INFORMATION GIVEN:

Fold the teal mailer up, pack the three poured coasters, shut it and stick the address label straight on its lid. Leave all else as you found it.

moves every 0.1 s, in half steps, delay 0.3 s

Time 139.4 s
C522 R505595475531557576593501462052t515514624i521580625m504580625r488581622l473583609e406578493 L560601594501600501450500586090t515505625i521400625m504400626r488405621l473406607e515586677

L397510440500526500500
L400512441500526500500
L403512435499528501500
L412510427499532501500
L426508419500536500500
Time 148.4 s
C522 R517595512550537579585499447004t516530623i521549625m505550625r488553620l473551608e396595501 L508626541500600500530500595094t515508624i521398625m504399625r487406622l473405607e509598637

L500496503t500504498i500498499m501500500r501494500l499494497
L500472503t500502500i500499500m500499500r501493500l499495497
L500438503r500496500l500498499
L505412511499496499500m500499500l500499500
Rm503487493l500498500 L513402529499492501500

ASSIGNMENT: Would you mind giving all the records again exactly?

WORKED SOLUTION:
Fold the teal mailer up, pack the three poured coasters, shut it and stick the address label straight on its lid. Leave all else as you found it.

moves every 0.1 s, in half steps, delay 0.3 s

Time 139.4 s
C522 R505595475531557576593501462052t515514624i521580625m504580625r488581622l473583609e406578493 L560601594501600501450500586090t515505625i521400625m504400626r488405621l473406607e515586677

L397510440500526500500
L400512441500526500500
L403512435499528501500
L412510427499532501500
L426508419500536500500
Time 148.4 s
C522 R517595512550537579585499447004t516530623i521549625m505550625r488553620l473551608e396595501 L508626541500600500530500595094t515508624i521398625m504399625r487406622l473405607e509598637

L500496503t500504498i500498499m501500500r501494500l499494497
L500472503t500502500i500499500m500499500r501493500l499495497
L500438503r500496500l500498499
L505412511499496499500m500499500l500499500
Rm503487493l500498500 L513402529499492501500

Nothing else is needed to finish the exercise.